Zhang Jian's Blog

Python Interview Common Questions and Answers (1-hour Quick View)

Author: Zhang Jian Posted 2 days ago 21 min read

I. Python Basics

1. Variables and Data Types

  • Dynamic Typing: Variable types are determined at runtime, and their types can be changed.

2. List vs. Tuple

Feature List Tuple
Mutability Mutable Immutable
Syntax [] ()
As Dict Key Cannot Can

3. Dictionary and Set

# Dictionary operations
d = {'a': 1}
d.get('b', 0)  # Safe access, returns 0 if key 'b' does not exist

# Set operations
s = {1,2,3}
s.add(4)  # Add element

II. Core Concepts

1. Deep vs. Shallow Copy

import copy
lst = [1, [2,3]]
shallow = lst.copy()        # Shallow copy
deep = copy.deepcopy(lst)   # Deep copy

2. Function Argument Pitfalls

# Incorrect example
def func(a, lst=[]):  # Default list will persist across calls
    lst.append(a)
    return lst


print(func(1))  # Outputs [1]
print(func(2))  # Outputs [1, 2] instead of the expected [2]
print(func(3))  # Outputs [1, 2, 3] instead of the expected [3]
# Correct example
def func(a, lst=None):
    if lst is None:
        lst = []  # A new list is created for each call
    lst.append(a)
    return lst


print(func(1))  # Outputs [1]
print(func(2))  # Outputs [2]
print(func(3, [1, 2]))  # Outputs [1, 2, 3]

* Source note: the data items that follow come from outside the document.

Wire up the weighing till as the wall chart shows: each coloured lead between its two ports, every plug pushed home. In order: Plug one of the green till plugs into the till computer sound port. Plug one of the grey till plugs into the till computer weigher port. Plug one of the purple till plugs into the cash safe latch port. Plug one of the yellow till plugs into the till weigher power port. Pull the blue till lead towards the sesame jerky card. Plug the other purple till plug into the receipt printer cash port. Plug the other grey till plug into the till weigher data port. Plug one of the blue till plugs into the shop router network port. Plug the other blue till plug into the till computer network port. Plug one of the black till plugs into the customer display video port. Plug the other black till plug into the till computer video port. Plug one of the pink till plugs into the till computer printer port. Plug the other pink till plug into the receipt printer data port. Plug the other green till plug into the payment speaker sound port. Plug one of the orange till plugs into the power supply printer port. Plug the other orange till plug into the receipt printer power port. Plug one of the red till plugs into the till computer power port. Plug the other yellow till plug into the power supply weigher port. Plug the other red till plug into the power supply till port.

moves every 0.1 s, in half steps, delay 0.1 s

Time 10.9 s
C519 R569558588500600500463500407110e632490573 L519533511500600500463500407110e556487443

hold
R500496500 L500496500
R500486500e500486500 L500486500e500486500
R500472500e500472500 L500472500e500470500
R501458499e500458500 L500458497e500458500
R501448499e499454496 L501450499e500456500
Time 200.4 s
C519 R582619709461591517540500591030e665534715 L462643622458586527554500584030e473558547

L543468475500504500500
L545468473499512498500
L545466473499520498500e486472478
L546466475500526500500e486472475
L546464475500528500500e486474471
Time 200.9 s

The root cause of this issue is that default arguments in Python are evaluated once when the function is defined, not each time the function is called.

3. Decorator Template

@decorator1
def my_function(a, b):
    return a + b

# Equivalent to:
# my_function = decorator1(my_function)

Example: Logger Decorator

def logger(func):
    def wrapper(*args, **kwargs):
        print(f"Calling function: {func.__name__}, Arguments: {args}, {kwargs}")
        result = func(*args, **kwargs)
        print(f"Function {func.__name__} returned: {result}")
        return result
    return wrapper

@logger
def add(a, b):
    return a + b

add(3, 5)
# Output:
# Calling function: add, Arguments: (3, 5), {}
# Function add returned: 8

III. Object-Oriented Programming (OOP)

Class Structure Example

class MyClass:
    class_var = 0  # Class variable

    def __init__(self, x):
        self.x = x  # Instance variable

    @staticmethod
    def static_method():
        pass

    @classmethod
    def class_method(cls):
        pass

IV. Common Pitfalls

1. Loop Variable Leakage (Closure Issue)

funcs = [lambda x: x + i for i in range(3)]
# The 'i' in all lambda functions will be its final value, 2
print([f(0) for f in funcs])  # Outputs [2,2,2], not the expected [0,1,2]

Why does this happen?

  1. Closure Characteristics:

    • The lambda function creates a closure, which captures the variable i itself, not its value at the time of creation.
    • Python closures are "late binding," meaning they look up the variable's value when the function is called, not when it's defined.
  2. Loop Execution Process:

    • When the list comprehension executes, the value of i becomes 0, then 1, then 2.
    • However, the lambda functions are not executed immediately; they are only created.
    • All lambda functions refer to the same variable i.
  3. Situation at Actual Call Time:

    • After the loop finishes, the final value of i is 2.
    • When we call f(0), all lambda functions look up the current value of i, which is 2.
    • Therefore, each function calculates 0 + 2, resulting in 2.

How to solve this issue?

Use a factory function (a form of closure).

def make_adder(i):
    return lambda x: x + i

funcs = [make_adder(i) for i in range(3)]
print([f(0) for f in funcs])  # Outputs [0,1,2]
  • By using a factory function make_adder, a new scope is created for each call.
  • Each lambda captures the i from its respective (different) scope.

Quick Recap / Cheat Sheet

  1. Mutable objects: list/dict/set
  2. Immutable objects: int/float/str/tuple
  3. Shallow copy only copies the outermost layer.
  4. Decorators are essentially nested functions (or higher-order functions).
  5. GIL (Global Interpreter Lock) is a mutex that ensures only one thread executes Python bytecode at any given time.